From: Yamagata Y. <yor...@mb...> - 2004-05-29 10:54:26
|
From: Richard Jones <ri...@an...> Subject: Re: [Ocaml-lib-devel] Some (simple) functions I'd like to see in ExtLib ... Date: Fri, 28 May 2004 11:12:38 +0100 > I was thinking more of multibyte characters. It seems to me that > UTF-8 is going to be the only thing that matters in the future (aside > from the Microsoft world, of course, where they have as usual gone off > in their own strange direction). I have two points to say. 1. About Unicode domination. I'm still trapped in EUC-JP. There are many glitch, fear and politics preventing migration to UTF-8. (For example, full-width/half-width issue.) I predict EUC-JP, Big-5, KOI-8 and so on continue to exist into the foreseeable future. 2. About UTF-8 domination UTF-8 is not very safe way to handle Unicode string. For example, UTF-8 has a malformed character problem, which would cause a cross site scripting attack, malfunction of IDS, and so on. The problem is that the same character could have several representations. Unicode standard requires the shortest representations, but many implementations allow longer rep. and would be confused by them. I hope that OCaml will wrap UTF-8 string into the abstract type different from string, and treats the access to the bytes as an unsafe operation. The type system is not, in my opinion, only to prevent the crash. By the way, I18N of the free software is often not so advanced (*1), so I guess we have to learn a lot of things from Microsoft. (*1) For example, the input methods of X windows are crap.
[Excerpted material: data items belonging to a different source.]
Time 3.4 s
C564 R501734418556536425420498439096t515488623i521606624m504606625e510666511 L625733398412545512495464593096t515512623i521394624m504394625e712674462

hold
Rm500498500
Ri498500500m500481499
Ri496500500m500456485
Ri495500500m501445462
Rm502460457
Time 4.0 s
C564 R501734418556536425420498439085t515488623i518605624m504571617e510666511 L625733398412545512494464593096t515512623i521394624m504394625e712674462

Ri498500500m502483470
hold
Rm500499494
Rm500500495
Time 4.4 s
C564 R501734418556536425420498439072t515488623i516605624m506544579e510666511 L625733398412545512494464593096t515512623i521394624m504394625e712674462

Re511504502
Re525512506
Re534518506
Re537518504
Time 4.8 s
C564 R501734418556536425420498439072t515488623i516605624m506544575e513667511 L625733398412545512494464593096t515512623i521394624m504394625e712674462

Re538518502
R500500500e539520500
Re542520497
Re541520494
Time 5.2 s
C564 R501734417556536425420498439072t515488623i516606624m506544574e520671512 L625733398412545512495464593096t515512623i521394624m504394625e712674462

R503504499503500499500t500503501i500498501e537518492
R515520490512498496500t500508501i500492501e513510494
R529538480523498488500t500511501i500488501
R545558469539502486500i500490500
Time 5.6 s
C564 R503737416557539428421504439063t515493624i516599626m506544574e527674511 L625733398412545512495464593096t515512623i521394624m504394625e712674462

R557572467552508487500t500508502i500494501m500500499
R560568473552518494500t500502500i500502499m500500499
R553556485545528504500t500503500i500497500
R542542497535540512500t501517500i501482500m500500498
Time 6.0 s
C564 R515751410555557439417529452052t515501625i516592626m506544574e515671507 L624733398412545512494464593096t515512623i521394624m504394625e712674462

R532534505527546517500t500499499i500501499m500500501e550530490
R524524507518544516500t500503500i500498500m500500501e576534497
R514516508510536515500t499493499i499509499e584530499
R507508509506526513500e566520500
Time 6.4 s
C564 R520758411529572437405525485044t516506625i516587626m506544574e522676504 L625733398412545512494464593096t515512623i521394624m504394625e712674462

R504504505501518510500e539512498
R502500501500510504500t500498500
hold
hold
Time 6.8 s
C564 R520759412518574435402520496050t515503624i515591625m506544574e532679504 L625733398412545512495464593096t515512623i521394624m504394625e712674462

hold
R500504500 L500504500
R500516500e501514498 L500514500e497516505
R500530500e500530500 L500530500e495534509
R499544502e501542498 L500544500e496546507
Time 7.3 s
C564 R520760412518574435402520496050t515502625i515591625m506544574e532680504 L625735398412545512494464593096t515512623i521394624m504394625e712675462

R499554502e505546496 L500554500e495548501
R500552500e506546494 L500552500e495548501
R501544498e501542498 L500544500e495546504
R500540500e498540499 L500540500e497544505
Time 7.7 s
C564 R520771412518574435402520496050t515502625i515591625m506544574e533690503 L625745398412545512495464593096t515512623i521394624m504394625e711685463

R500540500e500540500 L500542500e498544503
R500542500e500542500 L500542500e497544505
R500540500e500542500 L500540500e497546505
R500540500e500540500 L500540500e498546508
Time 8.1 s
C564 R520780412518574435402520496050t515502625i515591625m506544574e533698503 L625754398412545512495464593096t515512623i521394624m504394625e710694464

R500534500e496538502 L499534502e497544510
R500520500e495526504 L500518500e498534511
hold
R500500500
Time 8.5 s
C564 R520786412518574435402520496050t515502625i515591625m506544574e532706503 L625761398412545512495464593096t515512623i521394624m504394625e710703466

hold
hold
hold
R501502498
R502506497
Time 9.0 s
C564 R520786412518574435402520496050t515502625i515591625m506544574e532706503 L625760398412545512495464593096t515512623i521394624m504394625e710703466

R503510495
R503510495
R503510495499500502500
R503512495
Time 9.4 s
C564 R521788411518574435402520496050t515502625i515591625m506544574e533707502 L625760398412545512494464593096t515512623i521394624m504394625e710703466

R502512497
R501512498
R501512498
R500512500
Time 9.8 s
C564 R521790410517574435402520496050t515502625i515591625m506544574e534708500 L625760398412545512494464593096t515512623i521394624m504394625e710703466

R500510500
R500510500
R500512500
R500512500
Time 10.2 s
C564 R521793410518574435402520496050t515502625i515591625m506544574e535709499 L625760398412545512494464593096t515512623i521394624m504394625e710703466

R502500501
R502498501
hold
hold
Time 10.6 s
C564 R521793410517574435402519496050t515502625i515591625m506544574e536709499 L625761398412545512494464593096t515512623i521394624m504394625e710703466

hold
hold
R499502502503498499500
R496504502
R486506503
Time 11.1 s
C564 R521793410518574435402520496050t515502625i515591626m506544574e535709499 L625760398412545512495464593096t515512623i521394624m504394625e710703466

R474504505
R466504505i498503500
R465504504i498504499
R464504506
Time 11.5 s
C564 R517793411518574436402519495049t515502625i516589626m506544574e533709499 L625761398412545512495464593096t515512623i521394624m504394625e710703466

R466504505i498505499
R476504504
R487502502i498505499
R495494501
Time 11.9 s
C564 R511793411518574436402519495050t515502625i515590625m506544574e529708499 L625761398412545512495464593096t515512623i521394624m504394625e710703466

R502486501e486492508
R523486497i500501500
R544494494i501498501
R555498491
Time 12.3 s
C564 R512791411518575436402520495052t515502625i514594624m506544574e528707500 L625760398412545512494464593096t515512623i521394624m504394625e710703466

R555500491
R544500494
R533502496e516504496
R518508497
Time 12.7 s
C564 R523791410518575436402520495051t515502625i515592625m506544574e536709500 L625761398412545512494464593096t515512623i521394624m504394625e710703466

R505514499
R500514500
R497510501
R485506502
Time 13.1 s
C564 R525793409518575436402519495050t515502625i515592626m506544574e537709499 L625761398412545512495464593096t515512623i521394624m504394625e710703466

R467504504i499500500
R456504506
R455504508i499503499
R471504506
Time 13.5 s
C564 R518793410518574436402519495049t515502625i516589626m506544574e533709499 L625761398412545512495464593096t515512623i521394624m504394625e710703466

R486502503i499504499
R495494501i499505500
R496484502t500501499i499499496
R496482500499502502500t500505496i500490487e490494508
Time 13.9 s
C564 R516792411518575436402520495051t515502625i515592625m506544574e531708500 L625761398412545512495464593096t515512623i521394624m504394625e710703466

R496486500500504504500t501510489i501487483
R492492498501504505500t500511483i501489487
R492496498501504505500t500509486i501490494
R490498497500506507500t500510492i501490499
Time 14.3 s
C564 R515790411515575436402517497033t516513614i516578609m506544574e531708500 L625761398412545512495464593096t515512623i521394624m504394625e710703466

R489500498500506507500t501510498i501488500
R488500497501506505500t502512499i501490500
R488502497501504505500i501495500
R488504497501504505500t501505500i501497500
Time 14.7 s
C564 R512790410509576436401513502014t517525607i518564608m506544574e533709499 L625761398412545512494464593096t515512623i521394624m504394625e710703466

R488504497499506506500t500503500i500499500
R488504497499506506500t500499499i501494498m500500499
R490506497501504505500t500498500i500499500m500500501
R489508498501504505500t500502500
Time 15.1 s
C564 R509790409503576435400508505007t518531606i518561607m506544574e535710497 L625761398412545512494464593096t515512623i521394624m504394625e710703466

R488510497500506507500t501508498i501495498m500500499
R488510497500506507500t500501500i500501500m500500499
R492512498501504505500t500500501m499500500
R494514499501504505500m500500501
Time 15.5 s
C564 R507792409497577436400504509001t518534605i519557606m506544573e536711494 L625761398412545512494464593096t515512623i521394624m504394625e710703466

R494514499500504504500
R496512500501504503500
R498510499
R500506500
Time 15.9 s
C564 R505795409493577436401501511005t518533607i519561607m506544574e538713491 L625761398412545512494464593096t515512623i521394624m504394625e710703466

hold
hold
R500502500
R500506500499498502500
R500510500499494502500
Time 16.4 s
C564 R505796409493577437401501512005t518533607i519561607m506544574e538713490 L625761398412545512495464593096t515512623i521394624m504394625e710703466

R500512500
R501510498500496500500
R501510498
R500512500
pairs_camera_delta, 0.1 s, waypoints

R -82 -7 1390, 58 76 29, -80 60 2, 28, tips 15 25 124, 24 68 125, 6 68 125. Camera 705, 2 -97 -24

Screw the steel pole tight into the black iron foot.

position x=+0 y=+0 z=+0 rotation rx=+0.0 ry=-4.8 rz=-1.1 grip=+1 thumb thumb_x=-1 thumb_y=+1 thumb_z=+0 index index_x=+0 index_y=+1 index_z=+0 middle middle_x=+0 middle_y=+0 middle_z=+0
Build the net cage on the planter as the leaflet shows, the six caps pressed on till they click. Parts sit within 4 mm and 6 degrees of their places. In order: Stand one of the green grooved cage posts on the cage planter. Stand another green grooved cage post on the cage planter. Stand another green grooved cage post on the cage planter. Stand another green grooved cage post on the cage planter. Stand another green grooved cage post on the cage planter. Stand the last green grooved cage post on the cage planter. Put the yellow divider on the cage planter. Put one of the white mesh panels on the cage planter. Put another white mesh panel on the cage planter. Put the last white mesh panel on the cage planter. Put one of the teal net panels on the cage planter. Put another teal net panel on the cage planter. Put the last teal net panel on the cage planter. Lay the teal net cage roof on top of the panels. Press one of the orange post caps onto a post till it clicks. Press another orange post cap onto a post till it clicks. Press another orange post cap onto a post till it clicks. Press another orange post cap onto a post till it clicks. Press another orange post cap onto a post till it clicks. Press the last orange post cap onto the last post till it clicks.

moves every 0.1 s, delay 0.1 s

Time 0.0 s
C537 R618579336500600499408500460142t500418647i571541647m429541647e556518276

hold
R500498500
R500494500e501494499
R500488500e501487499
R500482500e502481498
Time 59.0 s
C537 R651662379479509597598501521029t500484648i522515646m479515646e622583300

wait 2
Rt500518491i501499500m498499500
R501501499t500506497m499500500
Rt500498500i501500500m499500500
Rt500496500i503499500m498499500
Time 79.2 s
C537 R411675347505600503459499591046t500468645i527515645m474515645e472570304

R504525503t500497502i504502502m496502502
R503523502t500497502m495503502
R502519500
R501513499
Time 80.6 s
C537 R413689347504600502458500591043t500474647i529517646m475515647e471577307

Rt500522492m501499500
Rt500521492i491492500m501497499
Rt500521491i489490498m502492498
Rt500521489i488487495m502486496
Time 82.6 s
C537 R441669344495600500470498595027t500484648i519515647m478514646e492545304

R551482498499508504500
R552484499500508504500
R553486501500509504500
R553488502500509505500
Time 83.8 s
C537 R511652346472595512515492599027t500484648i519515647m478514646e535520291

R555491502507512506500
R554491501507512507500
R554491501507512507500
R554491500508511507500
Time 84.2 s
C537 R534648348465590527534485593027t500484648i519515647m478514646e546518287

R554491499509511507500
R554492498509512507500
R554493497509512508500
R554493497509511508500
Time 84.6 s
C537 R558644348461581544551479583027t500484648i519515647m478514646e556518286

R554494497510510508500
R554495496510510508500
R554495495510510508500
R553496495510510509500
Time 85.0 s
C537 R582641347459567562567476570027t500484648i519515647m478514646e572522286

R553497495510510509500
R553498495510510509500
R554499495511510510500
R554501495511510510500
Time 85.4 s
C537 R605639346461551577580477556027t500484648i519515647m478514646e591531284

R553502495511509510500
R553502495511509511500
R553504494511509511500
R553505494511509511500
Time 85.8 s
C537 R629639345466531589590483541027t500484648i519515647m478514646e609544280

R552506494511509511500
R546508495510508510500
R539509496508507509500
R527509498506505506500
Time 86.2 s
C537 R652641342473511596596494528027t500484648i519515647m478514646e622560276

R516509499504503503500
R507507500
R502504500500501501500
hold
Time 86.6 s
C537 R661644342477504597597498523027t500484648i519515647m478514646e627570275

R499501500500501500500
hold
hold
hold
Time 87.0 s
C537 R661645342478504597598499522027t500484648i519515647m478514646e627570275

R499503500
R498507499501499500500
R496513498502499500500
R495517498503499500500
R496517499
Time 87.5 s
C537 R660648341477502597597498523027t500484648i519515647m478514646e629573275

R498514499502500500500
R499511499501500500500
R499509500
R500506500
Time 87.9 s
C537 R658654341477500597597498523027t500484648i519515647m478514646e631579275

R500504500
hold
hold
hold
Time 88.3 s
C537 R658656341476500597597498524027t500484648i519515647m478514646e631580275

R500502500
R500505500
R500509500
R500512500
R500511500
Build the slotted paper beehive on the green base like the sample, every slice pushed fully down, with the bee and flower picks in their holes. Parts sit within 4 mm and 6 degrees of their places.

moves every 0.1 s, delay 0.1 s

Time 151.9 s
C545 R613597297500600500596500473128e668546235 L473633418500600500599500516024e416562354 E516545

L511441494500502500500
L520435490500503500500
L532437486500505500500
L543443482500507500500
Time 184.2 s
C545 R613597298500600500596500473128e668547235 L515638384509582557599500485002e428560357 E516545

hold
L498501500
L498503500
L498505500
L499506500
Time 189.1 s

They keep to open the popup windows in the most creative places (*2), and of course, crash in the end of their action. (*2) This seems the problem of XIM protocol, the protocol for input methods in X. It seems that XIM does not notify the change of the desktop to the input method, so the input method opens their popup window to the old desktop. (*3) (*3) Disclaimer: This is based solely on my experience, not code analysis. -- Yamagata Yoriyuki |